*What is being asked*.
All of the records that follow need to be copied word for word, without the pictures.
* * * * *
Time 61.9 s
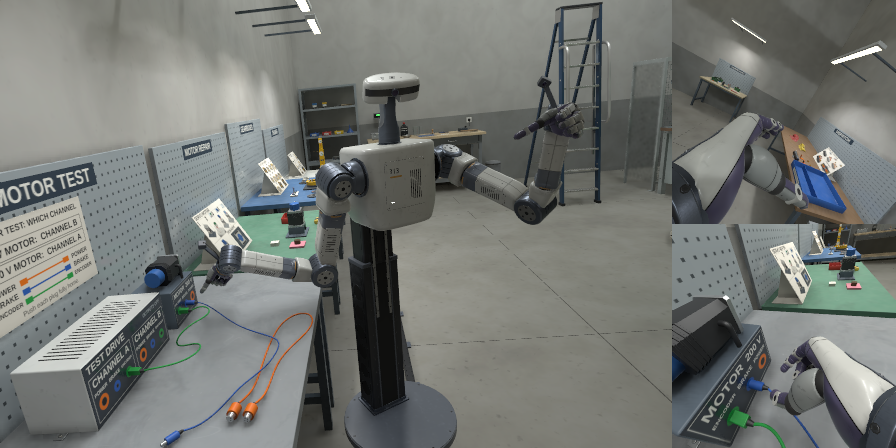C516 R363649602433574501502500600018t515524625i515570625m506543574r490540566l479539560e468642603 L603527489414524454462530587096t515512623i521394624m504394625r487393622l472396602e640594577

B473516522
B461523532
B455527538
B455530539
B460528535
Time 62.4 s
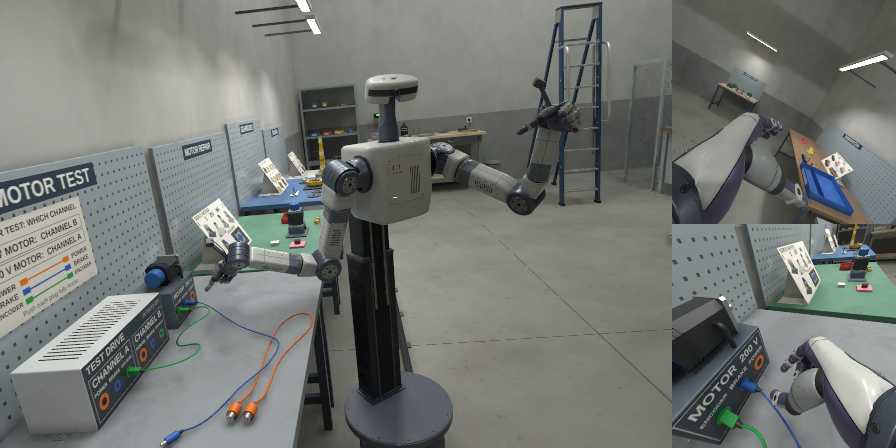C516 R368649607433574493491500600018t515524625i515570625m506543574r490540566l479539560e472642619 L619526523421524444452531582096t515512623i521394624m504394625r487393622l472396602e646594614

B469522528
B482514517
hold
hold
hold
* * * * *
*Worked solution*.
Time 61.9 s
C516 R363649602433574501502500600018t515524625i515570625m506543574r490540566l479539560e468642603 L603527489414524454462530587096t515512623i521394624m504394625r487393622l472396602e640594577

B473516522
B461523532
B455527538
B455530539
B460528535
Time 62.4 s
C516 R368649607433574493491500600018t515524625i515570625m506543574r490540566l479539560e472642619 L619526523421524444452531582096t515512623i521394624m504394625r487393622l472396602e646594614

B469522528
B482514517
hold
hold
hold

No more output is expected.